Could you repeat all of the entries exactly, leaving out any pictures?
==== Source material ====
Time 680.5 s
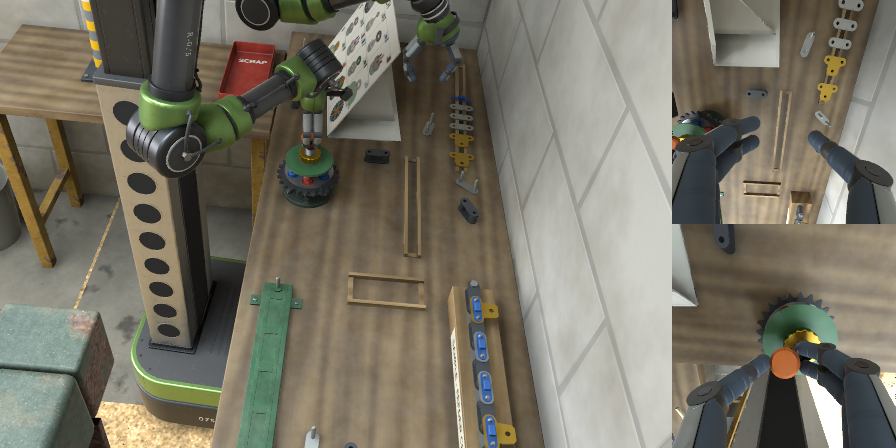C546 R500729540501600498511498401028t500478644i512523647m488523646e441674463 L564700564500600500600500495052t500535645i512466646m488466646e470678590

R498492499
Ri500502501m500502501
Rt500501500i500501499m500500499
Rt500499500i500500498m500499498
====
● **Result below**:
Time 680.5 s
C546 R500729540501600498511498401028t500478644i512523647m488523646e441674463 L564700564500600500600500495052t500535645i512466646m488466646e470678590

R498492499
Ri500502501m500502501
Rt500501500i500501499m500500499
Rt500499500i500500498m500499498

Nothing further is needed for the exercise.